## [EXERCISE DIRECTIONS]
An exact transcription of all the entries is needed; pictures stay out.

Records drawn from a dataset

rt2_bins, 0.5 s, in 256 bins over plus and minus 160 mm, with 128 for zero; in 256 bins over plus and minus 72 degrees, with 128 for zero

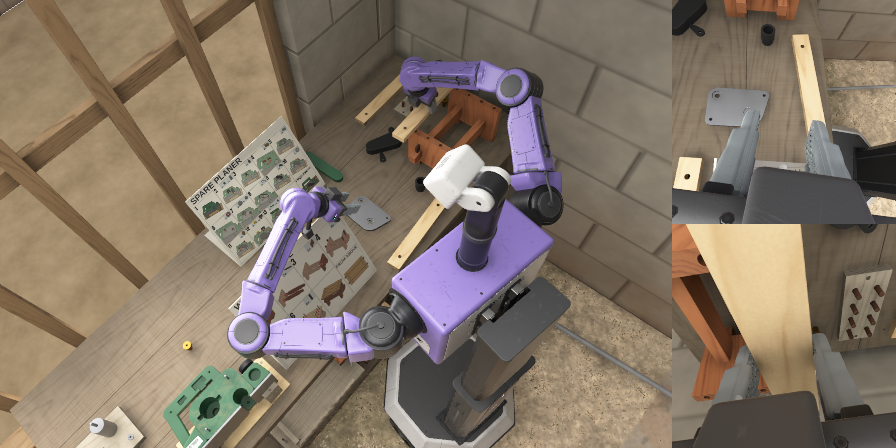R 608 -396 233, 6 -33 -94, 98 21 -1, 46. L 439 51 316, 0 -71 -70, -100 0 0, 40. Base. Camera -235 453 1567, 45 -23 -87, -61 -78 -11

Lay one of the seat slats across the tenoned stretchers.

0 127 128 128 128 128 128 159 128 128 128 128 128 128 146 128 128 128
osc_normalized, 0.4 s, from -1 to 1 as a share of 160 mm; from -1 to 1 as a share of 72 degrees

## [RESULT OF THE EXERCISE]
rt2_bins, 0.5 s, in 256 bins over plus and minus 160 mm, with 128 for zero; in 256 bins over plus and minus 72 degrees, with 128 for zero

R 608 -396 233, 6 -33 -94, 98 21 -1, 46. L 439 51 316, 0 -71 -70, -100 0 0, 40. Base. Camera -235 453 1567, 45 -23 -87, -61 -78 -11

Lay one of the seat slats across the tenoned stretchers.

0 127 128 128 128 128 128 159 128 128 128 128 128 128 146 128 128 128
osc_normalized, 0.4 s, from -1 to 1 as a share of 160 mm; from -1 to 1 as a share of 72 degrees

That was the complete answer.